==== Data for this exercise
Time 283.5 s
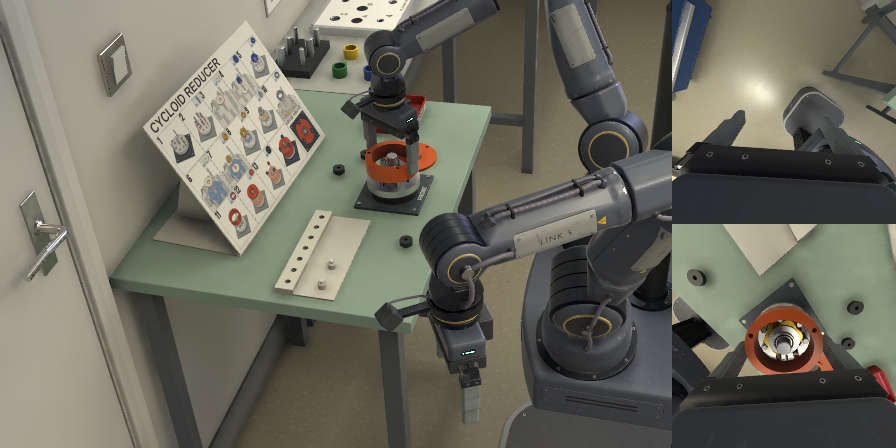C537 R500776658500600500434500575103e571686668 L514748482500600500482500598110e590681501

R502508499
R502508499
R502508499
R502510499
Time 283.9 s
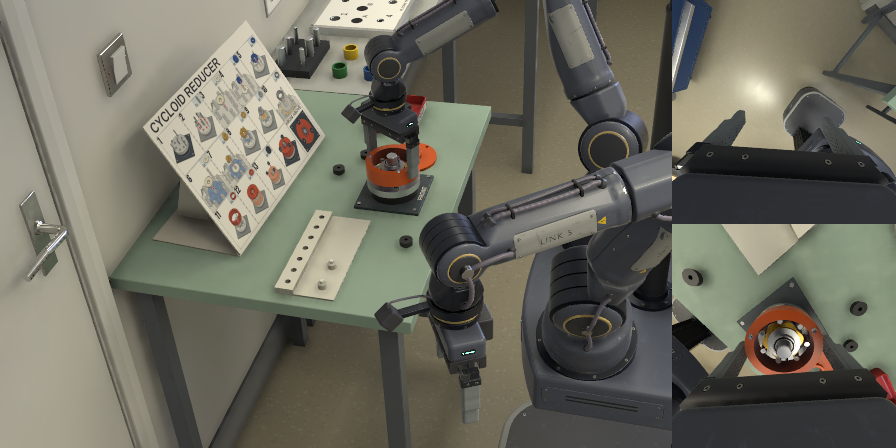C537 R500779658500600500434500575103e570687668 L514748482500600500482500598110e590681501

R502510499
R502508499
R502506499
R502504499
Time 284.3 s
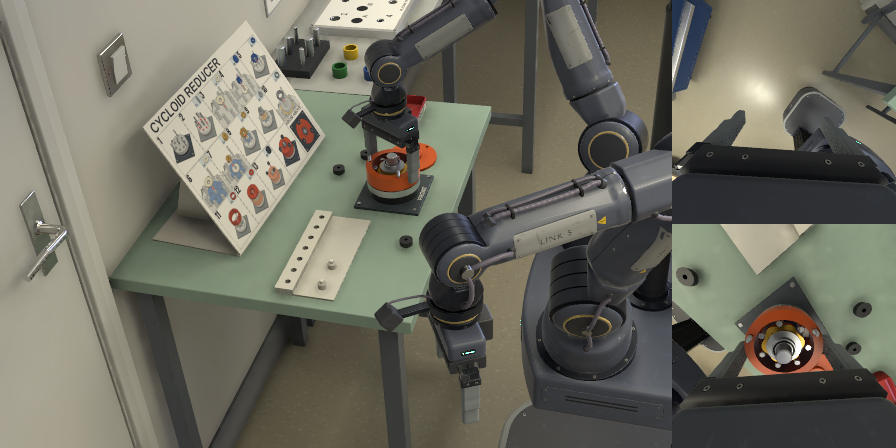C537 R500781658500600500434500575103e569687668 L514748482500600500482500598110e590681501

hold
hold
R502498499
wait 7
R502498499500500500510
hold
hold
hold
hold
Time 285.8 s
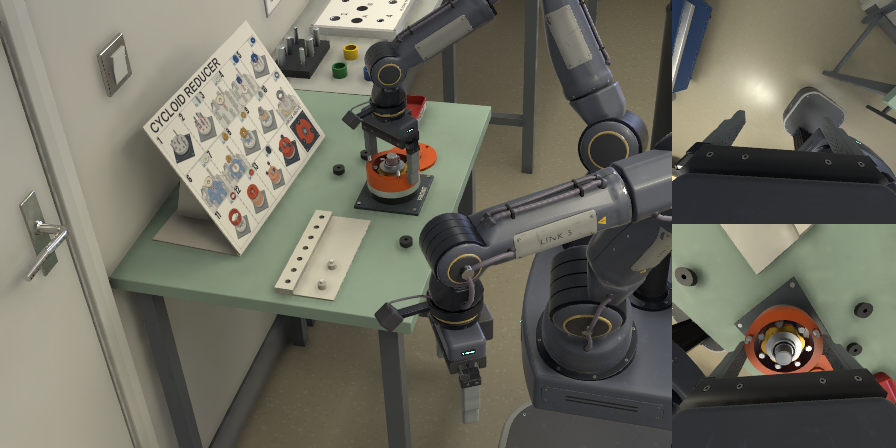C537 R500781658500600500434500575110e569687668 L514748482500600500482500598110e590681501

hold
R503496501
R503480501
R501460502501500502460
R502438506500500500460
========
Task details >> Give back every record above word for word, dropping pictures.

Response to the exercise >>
Time 283.5 s
C537 R500776658500600500434500575103e571686668 L514748482500600500482500598110e590681501

R502508499
R502508499
R502508499
R502510499
Time 283.9 s
C537 R500779658500600500434500575103e570687668 L514748482500600500482500598110e590681501

R502510499
R502508499
R502506499
R502504499
Time 284.3 s
C537 R500781658500600500434500575103e569687668 L514748482500600500482500598110e590681501

hold
hold
R502498499
wait 7
R502498499500500500510
hold
hold
hold
hold
Time 285.8 s
C537 R500781658500600500434500575110e569687668 L514748482500600500482500598110e590681501

hold
R503496501
R503480501
R501460502501500502460
R502438506500500500460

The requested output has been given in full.